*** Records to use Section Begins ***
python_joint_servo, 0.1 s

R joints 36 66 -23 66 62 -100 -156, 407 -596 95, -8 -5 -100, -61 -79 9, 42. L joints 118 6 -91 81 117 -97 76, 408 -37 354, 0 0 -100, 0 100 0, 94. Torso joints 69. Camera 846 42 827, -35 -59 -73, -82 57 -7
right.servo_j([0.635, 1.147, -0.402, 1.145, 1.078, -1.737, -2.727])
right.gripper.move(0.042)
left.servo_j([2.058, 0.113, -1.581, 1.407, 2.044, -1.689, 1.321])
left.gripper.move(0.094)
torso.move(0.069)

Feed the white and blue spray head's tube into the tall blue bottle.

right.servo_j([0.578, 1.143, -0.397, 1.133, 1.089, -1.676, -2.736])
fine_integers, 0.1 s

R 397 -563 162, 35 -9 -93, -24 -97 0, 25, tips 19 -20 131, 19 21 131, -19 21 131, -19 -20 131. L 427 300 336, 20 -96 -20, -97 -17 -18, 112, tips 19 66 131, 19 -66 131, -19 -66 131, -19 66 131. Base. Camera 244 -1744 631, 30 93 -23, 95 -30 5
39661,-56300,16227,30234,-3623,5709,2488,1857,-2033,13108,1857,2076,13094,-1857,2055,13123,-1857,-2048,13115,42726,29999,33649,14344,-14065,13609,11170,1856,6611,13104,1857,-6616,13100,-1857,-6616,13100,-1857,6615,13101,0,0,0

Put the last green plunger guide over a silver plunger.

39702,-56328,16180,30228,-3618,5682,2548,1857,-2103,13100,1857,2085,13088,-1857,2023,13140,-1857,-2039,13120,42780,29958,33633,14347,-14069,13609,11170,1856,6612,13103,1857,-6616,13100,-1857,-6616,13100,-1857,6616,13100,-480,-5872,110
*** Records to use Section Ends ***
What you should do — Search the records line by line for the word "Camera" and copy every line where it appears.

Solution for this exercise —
R joints 36 66 -23 66 62 -100 -156, 407 -596 95, -8 -5 -100, -61 -79 9, 42. L joints 118 6 -91 81 117 -97 76, 408 -37 354, 0 0 -100, 0 100 0, 94. Torso joints 69. Camera 846 42 827, -35 -59 -73, -82 57 -7
R 397 -563 162, 35 -9 -93, -24 -97 0, 25, tips 19 -20 131, 19 21 131, -19 21 131, -19 -20 131. L 427 300 336, 20 -96 -20, -97 -17 -18, 112, tips 19 66 131, 19 -66 131, -19 -66 131, -19 66 131. Base. Camera 244 -1744 631, 30 93 -23, 95 -30 5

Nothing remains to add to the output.